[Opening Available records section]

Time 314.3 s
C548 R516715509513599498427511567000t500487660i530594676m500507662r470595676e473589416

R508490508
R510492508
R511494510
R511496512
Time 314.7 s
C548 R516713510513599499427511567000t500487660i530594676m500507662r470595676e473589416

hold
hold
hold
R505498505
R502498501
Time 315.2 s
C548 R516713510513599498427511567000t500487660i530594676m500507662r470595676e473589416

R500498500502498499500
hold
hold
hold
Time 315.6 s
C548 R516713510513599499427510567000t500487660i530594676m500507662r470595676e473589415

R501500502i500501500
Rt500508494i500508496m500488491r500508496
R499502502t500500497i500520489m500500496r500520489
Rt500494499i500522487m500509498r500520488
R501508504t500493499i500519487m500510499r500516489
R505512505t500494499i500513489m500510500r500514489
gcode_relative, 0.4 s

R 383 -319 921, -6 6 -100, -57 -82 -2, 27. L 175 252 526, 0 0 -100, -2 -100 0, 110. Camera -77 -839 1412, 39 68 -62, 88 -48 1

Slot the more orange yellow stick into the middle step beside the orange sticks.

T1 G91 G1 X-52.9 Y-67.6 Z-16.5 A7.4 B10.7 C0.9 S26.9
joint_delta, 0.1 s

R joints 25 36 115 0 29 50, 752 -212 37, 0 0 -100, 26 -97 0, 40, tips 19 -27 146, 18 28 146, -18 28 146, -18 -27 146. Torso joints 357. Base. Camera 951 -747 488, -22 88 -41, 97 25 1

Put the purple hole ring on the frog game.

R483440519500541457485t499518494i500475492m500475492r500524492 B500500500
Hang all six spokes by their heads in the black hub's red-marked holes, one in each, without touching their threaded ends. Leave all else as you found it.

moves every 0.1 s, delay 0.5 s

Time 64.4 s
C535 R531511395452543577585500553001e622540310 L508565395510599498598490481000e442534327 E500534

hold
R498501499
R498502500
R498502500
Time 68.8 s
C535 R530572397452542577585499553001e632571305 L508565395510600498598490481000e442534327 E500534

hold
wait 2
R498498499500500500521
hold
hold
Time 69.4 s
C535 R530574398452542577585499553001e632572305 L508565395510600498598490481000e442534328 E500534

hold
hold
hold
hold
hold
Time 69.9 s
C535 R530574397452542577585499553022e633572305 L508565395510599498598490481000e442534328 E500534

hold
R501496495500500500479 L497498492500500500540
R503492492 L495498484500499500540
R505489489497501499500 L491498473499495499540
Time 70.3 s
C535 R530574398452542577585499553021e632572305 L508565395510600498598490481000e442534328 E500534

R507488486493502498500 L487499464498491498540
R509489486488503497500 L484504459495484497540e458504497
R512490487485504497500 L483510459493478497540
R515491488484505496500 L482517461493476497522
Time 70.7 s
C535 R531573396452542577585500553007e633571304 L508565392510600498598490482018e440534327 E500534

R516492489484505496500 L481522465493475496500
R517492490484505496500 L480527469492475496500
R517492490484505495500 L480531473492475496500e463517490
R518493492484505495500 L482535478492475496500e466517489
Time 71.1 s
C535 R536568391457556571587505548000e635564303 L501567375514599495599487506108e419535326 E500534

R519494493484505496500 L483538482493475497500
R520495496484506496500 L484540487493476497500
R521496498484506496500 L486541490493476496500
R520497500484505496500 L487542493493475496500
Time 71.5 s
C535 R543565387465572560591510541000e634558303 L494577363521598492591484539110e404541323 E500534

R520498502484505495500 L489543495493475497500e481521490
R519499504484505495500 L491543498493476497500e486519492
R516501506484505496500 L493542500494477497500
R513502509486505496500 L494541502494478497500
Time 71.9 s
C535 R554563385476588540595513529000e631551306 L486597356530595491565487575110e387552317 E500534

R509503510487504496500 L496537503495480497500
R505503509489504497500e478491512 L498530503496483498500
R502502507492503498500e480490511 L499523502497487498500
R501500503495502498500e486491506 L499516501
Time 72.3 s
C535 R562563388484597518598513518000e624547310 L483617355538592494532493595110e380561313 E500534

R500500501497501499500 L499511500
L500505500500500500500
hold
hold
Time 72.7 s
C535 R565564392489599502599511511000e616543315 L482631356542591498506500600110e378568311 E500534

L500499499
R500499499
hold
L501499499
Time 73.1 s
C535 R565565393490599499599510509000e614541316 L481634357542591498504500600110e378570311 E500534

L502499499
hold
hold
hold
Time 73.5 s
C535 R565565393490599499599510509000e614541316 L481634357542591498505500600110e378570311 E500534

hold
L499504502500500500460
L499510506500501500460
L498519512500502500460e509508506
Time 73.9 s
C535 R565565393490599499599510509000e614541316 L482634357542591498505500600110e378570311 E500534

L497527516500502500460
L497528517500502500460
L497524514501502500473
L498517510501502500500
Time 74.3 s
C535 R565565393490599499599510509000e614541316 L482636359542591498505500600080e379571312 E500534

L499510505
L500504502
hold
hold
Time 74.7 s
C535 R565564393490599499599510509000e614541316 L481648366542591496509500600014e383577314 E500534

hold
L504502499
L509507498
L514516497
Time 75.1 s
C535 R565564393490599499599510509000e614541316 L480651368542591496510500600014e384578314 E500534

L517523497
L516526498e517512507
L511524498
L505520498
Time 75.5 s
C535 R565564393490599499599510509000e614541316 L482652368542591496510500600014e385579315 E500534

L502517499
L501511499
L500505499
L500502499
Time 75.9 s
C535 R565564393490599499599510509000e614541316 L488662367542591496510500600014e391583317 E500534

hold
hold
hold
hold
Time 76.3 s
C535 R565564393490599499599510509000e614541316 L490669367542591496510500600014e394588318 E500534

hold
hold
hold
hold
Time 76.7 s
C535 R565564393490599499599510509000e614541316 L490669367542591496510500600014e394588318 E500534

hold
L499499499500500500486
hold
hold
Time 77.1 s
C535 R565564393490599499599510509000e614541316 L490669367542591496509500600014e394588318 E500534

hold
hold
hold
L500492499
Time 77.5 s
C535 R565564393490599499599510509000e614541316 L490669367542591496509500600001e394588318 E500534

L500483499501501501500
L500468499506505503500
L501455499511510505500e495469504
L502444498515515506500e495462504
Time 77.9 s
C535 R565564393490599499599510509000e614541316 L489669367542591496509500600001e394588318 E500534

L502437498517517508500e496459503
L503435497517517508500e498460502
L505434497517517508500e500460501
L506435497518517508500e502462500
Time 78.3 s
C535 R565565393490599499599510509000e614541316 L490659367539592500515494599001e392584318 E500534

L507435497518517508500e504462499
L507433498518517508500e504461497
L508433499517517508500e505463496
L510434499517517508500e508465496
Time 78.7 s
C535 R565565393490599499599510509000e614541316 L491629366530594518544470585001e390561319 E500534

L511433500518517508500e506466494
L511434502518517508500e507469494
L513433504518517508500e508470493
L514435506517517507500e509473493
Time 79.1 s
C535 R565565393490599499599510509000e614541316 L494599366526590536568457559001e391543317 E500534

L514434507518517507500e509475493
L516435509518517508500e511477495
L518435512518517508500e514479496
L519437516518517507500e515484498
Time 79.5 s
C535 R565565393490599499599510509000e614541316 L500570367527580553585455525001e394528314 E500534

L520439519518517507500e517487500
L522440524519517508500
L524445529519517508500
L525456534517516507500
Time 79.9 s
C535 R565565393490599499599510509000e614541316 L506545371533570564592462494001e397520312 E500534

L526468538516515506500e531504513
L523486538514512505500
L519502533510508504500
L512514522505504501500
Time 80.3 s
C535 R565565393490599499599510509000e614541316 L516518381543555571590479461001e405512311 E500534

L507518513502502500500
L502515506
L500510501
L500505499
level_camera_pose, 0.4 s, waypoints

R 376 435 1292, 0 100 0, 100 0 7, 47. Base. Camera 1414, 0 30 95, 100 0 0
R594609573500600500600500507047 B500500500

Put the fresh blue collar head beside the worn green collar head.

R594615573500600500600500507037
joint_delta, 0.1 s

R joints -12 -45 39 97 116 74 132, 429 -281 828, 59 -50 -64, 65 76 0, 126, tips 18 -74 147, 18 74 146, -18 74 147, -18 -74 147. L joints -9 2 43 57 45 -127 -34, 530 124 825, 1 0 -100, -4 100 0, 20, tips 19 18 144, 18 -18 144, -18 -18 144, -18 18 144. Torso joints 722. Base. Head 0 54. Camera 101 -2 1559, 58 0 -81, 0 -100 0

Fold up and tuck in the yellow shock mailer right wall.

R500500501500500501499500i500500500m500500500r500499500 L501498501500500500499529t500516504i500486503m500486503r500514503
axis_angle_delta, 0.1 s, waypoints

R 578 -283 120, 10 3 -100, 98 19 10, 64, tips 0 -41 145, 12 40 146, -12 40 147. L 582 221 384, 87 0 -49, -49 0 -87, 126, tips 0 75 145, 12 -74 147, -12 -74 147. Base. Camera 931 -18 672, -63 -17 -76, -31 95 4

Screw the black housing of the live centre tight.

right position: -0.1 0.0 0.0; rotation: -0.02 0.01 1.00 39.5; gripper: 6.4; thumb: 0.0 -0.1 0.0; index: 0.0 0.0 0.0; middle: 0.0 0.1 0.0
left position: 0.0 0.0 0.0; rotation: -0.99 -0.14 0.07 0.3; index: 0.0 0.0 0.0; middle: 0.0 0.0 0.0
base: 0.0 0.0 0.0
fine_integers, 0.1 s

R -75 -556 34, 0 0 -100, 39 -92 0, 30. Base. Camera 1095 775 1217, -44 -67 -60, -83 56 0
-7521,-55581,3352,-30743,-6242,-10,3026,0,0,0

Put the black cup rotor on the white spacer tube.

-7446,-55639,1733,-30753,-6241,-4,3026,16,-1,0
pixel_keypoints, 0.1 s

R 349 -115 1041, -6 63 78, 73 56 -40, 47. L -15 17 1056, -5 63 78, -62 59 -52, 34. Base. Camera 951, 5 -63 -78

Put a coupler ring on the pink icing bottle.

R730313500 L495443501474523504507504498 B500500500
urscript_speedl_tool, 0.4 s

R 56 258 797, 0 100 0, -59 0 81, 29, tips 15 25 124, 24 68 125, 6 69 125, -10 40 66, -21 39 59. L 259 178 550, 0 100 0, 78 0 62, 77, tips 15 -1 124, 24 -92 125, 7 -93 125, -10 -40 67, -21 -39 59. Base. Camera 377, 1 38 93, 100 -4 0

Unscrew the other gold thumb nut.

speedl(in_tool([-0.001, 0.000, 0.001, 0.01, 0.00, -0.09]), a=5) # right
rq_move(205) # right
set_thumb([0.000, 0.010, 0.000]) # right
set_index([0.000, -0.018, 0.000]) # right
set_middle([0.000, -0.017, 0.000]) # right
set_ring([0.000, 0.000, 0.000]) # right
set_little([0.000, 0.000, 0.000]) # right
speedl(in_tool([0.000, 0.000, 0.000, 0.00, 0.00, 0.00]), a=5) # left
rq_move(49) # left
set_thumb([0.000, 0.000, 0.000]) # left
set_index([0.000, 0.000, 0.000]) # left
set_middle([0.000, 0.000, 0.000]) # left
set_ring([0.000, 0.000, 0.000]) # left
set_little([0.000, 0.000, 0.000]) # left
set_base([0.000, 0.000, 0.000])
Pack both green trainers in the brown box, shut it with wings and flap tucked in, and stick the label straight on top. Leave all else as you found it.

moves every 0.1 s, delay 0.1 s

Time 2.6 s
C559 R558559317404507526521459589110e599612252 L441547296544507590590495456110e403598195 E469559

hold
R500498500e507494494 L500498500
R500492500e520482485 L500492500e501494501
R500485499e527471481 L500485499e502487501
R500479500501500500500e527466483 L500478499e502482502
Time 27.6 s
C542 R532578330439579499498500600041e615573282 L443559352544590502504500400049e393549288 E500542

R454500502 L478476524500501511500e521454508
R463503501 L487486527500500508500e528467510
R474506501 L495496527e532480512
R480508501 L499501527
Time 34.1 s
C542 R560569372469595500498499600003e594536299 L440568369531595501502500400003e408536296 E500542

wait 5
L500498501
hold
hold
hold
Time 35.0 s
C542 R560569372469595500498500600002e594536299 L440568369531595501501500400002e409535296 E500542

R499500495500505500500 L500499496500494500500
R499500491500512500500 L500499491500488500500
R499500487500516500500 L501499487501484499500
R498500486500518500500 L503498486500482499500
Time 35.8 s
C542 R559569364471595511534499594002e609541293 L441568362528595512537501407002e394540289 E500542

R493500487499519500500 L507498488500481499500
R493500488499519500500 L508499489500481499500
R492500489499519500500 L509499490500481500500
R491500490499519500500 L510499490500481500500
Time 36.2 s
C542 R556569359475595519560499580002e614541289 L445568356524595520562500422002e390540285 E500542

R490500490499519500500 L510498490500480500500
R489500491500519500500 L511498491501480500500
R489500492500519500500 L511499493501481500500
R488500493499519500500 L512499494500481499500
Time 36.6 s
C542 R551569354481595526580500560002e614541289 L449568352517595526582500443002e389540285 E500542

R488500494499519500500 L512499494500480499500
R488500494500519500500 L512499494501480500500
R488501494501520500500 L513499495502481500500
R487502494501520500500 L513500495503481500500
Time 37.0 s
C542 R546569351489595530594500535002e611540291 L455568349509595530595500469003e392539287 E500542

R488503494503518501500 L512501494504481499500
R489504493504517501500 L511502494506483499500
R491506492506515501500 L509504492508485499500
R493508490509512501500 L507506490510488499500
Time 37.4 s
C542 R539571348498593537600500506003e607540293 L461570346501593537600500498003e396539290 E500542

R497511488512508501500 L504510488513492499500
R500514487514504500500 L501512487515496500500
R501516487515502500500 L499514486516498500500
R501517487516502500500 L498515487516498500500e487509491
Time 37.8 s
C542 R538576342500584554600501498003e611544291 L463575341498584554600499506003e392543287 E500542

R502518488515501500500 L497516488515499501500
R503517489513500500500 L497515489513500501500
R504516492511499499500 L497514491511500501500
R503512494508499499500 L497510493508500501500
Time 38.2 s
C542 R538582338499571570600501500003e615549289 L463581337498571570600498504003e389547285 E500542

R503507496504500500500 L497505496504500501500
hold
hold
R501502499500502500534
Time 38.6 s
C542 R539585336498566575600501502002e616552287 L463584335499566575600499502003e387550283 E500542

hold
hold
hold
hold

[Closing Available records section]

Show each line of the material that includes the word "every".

moves every 0.1 s, delay 0.5 s
moves every 0.1 s, delay 0.1 s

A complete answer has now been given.